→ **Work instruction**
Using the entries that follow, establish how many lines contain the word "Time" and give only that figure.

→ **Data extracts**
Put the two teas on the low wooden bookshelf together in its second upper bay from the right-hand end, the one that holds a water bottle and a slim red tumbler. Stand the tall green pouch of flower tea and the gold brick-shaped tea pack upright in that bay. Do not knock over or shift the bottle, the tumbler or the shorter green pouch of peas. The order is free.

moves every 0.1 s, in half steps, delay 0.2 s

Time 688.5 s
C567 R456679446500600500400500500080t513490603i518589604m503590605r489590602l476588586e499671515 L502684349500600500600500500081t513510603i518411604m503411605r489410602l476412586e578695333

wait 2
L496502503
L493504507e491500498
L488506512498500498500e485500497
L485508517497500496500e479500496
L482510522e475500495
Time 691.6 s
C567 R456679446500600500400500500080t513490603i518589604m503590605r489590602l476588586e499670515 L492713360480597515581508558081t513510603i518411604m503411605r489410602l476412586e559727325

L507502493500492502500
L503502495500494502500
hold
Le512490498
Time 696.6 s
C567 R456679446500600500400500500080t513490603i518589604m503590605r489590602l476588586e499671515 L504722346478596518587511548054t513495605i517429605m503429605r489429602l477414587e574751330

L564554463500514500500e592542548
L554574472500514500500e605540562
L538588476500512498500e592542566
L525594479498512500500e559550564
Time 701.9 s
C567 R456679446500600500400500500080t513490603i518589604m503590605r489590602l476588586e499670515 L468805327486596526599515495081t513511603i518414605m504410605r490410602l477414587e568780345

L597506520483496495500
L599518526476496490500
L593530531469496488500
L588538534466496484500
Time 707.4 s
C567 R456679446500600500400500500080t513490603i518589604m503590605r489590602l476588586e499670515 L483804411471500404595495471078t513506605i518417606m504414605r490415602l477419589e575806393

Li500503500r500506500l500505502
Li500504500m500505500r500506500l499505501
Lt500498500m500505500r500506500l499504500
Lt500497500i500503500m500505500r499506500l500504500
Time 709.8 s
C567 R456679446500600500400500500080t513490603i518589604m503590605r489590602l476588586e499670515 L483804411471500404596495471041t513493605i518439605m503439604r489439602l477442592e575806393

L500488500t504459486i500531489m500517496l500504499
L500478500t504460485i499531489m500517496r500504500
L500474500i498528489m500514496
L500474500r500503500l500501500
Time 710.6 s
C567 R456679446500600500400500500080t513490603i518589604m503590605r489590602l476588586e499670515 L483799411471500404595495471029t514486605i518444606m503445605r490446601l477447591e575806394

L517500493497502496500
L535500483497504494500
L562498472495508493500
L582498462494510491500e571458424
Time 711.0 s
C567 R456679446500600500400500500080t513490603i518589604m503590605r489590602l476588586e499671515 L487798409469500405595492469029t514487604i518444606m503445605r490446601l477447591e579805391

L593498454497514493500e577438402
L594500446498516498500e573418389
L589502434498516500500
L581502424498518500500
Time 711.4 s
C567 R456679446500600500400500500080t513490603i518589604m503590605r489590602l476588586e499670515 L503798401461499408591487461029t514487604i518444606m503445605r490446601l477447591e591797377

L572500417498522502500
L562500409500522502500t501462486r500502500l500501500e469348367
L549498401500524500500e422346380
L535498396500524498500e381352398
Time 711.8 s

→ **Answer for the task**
10